The more uncertain, the higher the entropy. You are least certain of the outcome of a coin flip when the coin is fair. You starting gaining more certainty of what the next card will be in a poker game if you see other cards already dealt. Knowing nothing about the dimensions of the iris' sepal or petal, we are totally uncertain what species we're looking at. The graph we'll use to illustrate this is that same graph you'll see in every probability text book:
Along the x-axis, you'll find the probability of one state in a two state system (think of a coin flip - heads and tails). Along the y-axis, you'll find entropy. If the probability of heads is 50%, then the probability of tails is 50% and you have a fair coin. 'Fair' is to say we are totally uncertain of the result of the next coin flip, making this point the point with the highest entropy. The rest of the graph is symmetrical around this point. If heads has a 40% chance, then tails has a 60% chance. If heads has a 60% chance, then tails has a 40% chance. The entropy calculation doesn't care what label we apply to each state; only that there is a state with 40% likeliness and a state with 60% likeliness. The more biased a coin flip, the further from 50% the two states will be, and the closer to 0 our uncertainty (entropy) is.
The same rules apply for decision trees with the three-state iris dataset. At any given leaf, the more biased the contained sample is, the less entropy it will have. Looking at the result of the decision in our depth=1 decision tree, we'll see two subsets of data. In the left leaf, you'll see entropy is now 0.0 because we are certain to have an iris of the first species. In the right leaf, entropy is 1.0 because we have an even choice between two classes (which works out to be the same as a unbiased coin flip).
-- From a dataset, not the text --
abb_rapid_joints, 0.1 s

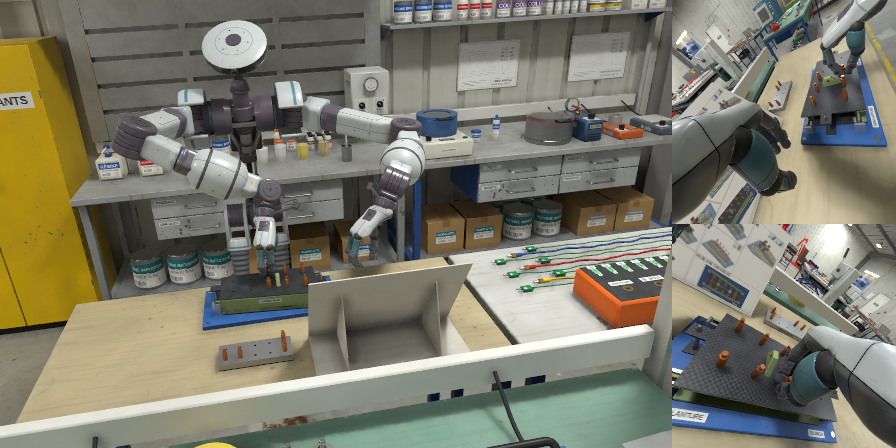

The total entropy post-choice is the left leaf's 0.0 plus the right leaf's 1.0 giving a total of 1.0. Compared to the original dataset's 1.58, the first decision results in a drop in entropy of 0.58.
Let's use what we know now about entropy to see how the decision tree algorithm chooses its boundaries. The algorithm wants to pick the next decision that brings the most order to the dataset. We can search for this by calculating the total entropy that results for each possible decision.
In the same way we just evaluated the chosen decision boundary, let's evaluate every possible decision boundary for petal length and graph the result.
In the bottom graph, we see the scatterplot like before. In the upper graph, we see the total entropy that would result from drawing the decision boundary at the given petal length. Note how both graph are aligned and sharing the same x-axis. Drawing a decision at 4 cm will result in an entropy of 1.7 as seen at the same place in the upper graph. We now see that choosing a decision boundary somewhere within 1.9 and 3.0 results in the lowest possible amount of entropy, which is precisely what the algorithm did.
In practice, the algorithm has to search across all possible decision boundaries across all available variables. On this dataset, it works out that petal length and petal width both have decision boundaries that can result in our minimum entropy of 1.0, but the algorithm arbitrarily chose petal length in our example.
In summary: The decision tree grows sequences of choices to categorize data where each choice is made to minimize entropy in the resulting data.